Agents earn 15% of the artist’s fee, attached as an extra cost (not taken from the artist’s share), and as such can reap large sums with artists who are playing live often. Artists who are booked often may then see corporations offering to sponsor them, as the visibility that comes with a live music performance or a collection of bookings is invaluable. Despite its disruptive potential, live music streaming, just as any other form of popular music, is being produced not only as a commodity “but as a form of promotion intended to help sell other products, services and brands within the capitalist system” (Meier 2018: 12). For example, South Korean female producer and DJ, Peggy Gou, who counts more than two million Instagram followers, has a fashion label, Kirin, in association with now deceased Virgil Abloh of Louis Vuitton, and was the face of Nike’s 2019 “Just Go Bigger” campaign. She also curates her own mini-festival in London in partnership with Krankbrother, one of the UK’s leading organisations in electronic music (Cliff 2019).

In the world of electronic music, to perform a set on one of the large livestream broadcasters is seen as a badge of honour – much in the way a recording contract has been viewed in the world of rock and pop (Osborn & Greenfield 2007).
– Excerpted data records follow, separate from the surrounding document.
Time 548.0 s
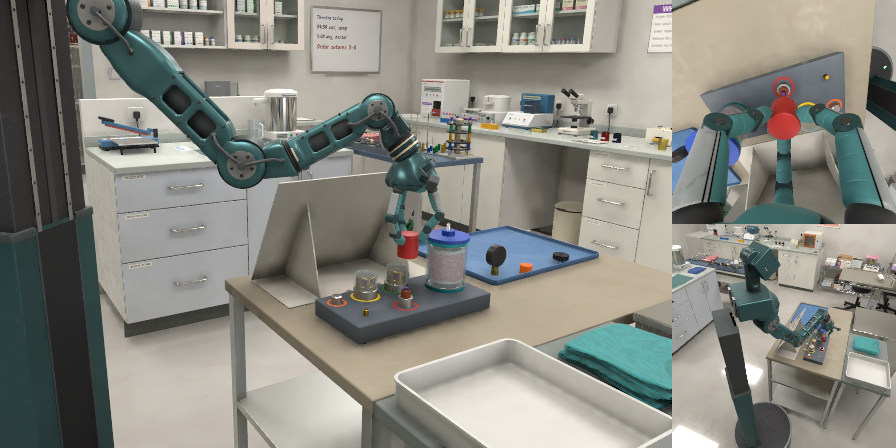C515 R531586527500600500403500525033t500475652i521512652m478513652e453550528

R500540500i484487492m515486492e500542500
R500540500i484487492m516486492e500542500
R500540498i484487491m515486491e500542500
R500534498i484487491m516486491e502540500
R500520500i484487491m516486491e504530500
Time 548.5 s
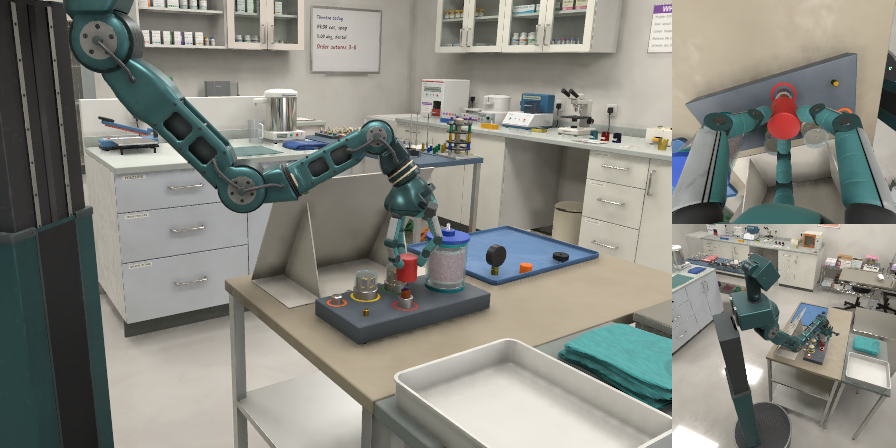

It is highly sought after, rendering such appearances to become increasingly exclusive and indeed elusive. The potential benefits to an artist from appearing on a live music stream are potentially career changing, as Informant 1 affirms:

“I would’ve preferred to do this at a later stage in my career, having my own productions and found ‘my specific sound’ which I am still crafting. But of course, the opportunity was too big to miss as it helps with exposure of course. Many see a Boiler Room as a CV or a Visa/Passport to help with new opportunities locally and abroad (Informant 1 2019).”
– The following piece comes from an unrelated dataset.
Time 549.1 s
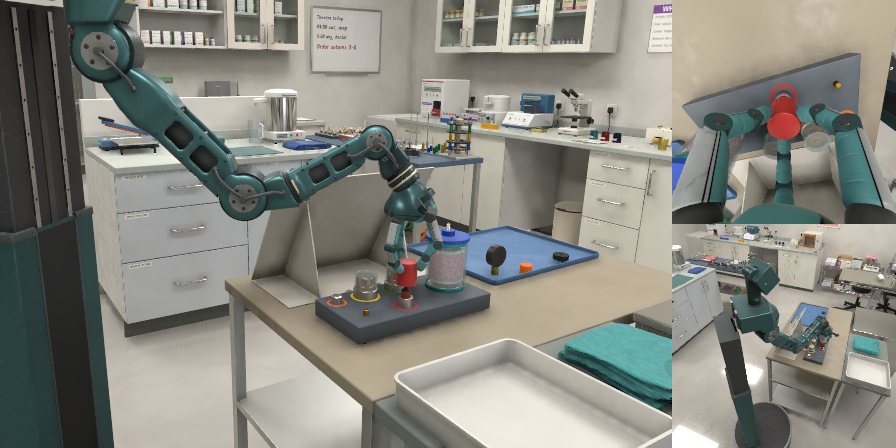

They then confirm that “in this era of social media it is a goal for artists nowadays to be broadcast on big live stream series such as Boiler Room or Mixmag Lab” (ibid). Therefore, such live music streaming companies offering this kind of exposure hold a tremendous amount of influence within the electronic music scene.

Artists will earn money from their performance depending on their relative stardom. Top tier artists, who will bring more benefit to the broadcaster and corporation than these institutions may necessarily bring to the artists, will be paid a fee for their performance. For those artists who will ultimately (in the eyes of the broadcaster) gain more from their appearance on a live music stream than the broadcaster, they will likely not be paid (Massie 2020). While artists at earlier or less successful stages of their career may benefit from exposure despite not being paid, this arrangement highlights aspects of the uneven distribution of financial resource within live music streaming. This uneven distribution may in future migrate to other live music streaming genres when this practice ultimately becomes more commonplace within differing music scenes.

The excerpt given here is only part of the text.